- Decades:: 1950s; 1960s; 1970s; 1980s; 1990s;
- See also:: Other events of 1978 List of years in Afghanistan

= 1978 in Afghanistan =

The following lists events that happened during 1978 in Afghanistan.

==Incumbents==
- General Secretary of the People's Democratic Party of Afghanistan:
  - Nur Muhammad Taraki
- President:
  - until 27 April: Mohammad Daoud Khan
- Chairman of the Revolutionary Council:
  - 27–30 April: Abdul Qadir
  - starting 30 April: Nur Muhammad Taraki
- Chairman of the Council of Ministers:
  - Nur Muhammad Taraki (starting 1 May)

== Deaths ==
- 28 April – Mohammad Daoud Khan

== Events ==
April – A bloody coup devised by Hafizullah Amin, a U.S.-educated Khalq leader who, before his impending arrest, contacted party members in the armed forces. The PDPA overthrows Daoud Khan's government. Daoud Khan and most of his family are killed. Daoud dies in Kabul together with the country's vice-president, leading ministers, and the commander of the armed forces, all of whom reportedly tried to resist the takeover. The fighting continues into the following day. On April 30, a Revolutionary Council headed by Nur Muhammad Taraki assumes control of the government. Amin becomes Foreign Minister. The country is renamed the Democratic Republic of Afghanistan. Although Taraki professes a non-aligned policy, there are signs that he is leaning heavily on the Soviet Union for economic aid and advice.

June – Taraki attempts to purge the ruling PDPA of prominent leaders of the Parcham wing of the party. Some are sent abroad as ambassadors, including Deputy Prime Minister Babrak Karmal, who is appointed ambassador to Czechoslovakia.

July – Taraki's reform program and political repression having antagonized large segments of the population, the first major uprising occurs in Nurestan. Other revolts, largely uncoordinated, spread throughout all of Afghanistan's provinces, and periodic explosions rock Kabul and other major cities.

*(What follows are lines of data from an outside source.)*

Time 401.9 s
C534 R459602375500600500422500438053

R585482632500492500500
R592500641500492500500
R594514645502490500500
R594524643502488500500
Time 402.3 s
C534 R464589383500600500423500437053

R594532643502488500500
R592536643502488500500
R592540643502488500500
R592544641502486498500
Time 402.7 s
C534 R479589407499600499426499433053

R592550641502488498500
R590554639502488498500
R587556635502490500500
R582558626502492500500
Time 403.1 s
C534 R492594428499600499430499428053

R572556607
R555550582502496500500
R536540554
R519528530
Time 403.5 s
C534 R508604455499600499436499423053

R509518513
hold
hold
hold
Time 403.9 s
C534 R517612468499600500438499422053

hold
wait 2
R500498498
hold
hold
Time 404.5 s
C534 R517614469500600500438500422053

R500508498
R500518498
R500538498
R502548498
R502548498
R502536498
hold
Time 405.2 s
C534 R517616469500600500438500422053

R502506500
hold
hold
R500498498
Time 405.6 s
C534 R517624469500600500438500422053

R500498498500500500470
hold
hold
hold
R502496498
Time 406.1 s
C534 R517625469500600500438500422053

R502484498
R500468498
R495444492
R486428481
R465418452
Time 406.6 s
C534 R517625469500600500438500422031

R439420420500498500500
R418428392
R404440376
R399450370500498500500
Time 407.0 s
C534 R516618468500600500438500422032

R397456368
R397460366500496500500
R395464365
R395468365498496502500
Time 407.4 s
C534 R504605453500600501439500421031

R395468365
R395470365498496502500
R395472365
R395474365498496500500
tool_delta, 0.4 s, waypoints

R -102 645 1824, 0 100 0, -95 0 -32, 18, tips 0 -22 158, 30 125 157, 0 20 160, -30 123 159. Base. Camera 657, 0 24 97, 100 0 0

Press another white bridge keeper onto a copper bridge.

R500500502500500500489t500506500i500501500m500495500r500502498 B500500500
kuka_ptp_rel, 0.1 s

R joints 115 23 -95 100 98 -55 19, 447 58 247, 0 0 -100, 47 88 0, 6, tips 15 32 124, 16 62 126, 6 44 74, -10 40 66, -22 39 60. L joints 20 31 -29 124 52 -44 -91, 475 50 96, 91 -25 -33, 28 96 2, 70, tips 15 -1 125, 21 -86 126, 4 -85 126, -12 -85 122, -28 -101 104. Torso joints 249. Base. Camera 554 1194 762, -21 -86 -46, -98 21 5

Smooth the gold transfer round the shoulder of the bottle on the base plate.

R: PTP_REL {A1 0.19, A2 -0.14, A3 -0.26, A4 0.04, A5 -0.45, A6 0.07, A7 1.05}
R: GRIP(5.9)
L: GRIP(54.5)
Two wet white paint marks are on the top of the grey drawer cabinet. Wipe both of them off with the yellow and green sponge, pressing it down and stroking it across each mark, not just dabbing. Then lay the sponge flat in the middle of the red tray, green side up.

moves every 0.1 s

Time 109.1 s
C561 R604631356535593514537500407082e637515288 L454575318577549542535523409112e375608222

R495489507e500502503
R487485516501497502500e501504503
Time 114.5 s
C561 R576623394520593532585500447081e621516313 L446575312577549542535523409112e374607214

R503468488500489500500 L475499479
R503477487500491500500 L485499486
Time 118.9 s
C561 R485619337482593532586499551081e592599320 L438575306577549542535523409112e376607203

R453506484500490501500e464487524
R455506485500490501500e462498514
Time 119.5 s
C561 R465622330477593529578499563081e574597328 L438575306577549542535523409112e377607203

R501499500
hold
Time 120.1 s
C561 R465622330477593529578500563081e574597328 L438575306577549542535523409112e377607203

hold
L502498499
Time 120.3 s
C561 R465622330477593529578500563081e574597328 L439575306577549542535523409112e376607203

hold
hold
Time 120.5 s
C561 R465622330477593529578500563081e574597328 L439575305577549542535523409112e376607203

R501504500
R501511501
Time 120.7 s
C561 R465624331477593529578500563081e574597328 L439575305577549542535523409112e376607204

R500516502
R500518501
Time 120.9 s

August – Defense Minister, Gen. Abdul Qadir, one of the coup leaders, is arrested after the discovery of an alleged plot to overthrow the government. Qadir also belonged to the Parcham faction.

December – After two days of talks in Moscow, Taraki and Leonid Brezhnevs ign a treaty called the Soviet–Afghan Friendship treaty, which commits their countries to a 20-year treaty of friendship and cooperation. Among other things, both nations pledge to continue "to develop cooperation in the military field on the basis of appropriate agreements." Article 4 of the treaty justified Soviet intervention in the case of outside armed invasion, and this article was used by Soviets in 1979 to justify their invasion of the country. Taraki says Afghanistan will remain officially non-aligned. However, most political observers believe that Taraki's favourable view of Marxism signifies much more than a mere continuation of Afghanistan's traditional economic ties with its powerful Soviet neighbour to the north.